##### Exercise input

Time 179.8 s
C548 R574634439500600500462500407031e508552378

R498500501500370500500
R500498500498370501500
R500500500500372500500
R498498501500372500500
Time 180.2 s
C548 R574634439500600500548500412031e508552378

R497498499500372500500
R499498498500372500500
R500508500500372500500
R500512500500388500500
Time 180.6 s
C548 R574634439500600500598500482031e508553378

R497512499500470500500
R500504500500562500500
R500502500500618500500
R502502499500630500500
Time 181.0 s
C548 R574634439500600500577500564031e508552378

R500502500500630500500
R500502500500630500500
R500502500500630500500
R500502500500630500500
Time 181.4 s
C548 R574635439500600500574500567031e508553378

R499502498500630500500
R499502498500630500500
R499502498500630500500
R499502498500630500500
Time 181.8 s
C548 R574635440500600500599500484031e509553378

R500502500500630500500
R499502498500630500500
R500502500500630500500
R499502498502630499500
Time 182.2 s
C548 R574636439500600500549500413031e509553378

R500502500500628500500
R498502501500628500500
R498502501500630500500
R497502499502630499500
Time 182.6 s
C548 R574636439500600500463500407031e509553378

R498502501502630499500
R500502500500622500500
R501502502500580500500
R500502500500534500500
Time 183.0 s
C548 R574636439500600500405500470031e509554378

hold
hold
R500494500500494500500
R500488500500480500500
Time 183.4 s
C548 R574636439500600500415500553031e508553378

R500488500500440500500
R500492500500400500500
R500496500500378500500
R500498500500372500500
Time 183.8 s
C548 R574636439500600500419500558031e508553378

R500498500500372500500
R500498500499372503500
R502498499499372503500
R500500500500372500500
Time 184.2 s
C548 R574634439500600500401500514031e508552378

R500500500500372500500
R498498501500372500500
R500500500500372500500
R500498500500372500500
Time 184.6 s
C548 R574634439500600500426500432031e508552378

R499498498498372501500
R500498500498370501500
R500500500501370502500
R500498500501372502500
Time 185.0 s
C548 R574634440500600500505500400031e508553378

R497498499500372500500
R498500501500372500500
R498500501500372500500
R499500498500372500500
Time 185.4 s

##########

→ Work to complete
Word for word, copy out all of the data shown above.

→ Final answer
Time 179.8 s
C548 R574634439500600500462500407031e508552378

R498500501500370500500
R500498500498370501500
R500500500500372500500
R498498501500372500500
Time 180.2 s
C548 R574634439500600500548500412031e508552378

R497498499500372500500
R499498498500372500500
R500508500500372500500
R500512500500388500500
Time 180.6 s
C548 R574634439500600500598500482031e508553378

R497512499500470500500
R500504500500562500500
R500502500500618500500
R502502499500630500500
Time 181.0 s
C548 R574634439500600500577500564031e508552378

R500502500500630500500
R500502500500630500500
R500502500500630500500
R500502500500630500500
Time 181.4 s
C548 R574635439500600500574500567031e508553378

R499502498500630500500
R499502498500630500500
R499502498500630500500
R499502498500630500500
Time 181.8 s
C548 R574635440500600500599500484031e509553378

R500502500500630500500
R499502498500630500500
R500502500500630500500
R499502498502630499500
Time 182.2 s
C548 R574636439500600500549500413031e509553378

R500502500500628500500
R498502501500628500500
R498502501500630500500
R497502499502630499500
Time 182.6 s
C548 R574636439500600500463500407031e509553378

R498502501502630499500
R500502500500622500500
R501502502500580500500
R500502500500534500500
Time 183.0 s
C548 R574636439500600500405500470031e509554378

hold
hold
R500494500500494500500
R500488500500480500500
Time 183.4 s
C548 R574636439500600500415500553031e508553378

R500488500500440500500
R500492500500400500500
R500496500500378500500
R500498500500372500500
Time 183.8 s
C548 R574636439500600500419500558031e508553378

R500498500500372500500
R500498500499372503500
R502498499499372503500
R500500500500372500500
Time 184.2 s
C548 R574634439500600500401500514031e508552378

R500500500500372500500
R498498501500372500500
R500500500500372500500
R500498500500372500500
Time 184.6 s
C548 R574634439500600500426500432031e508552378

R499498498498372501500
R500498500498370501500
R500500500501370502500
R500498500501372502500
Time 185.0 s
C548 R574634440500600500505500400031e508553378

R497498499500372500500
R498500501500372500500
R498500501500372500500
R499500498500372500500
Time 185.4 s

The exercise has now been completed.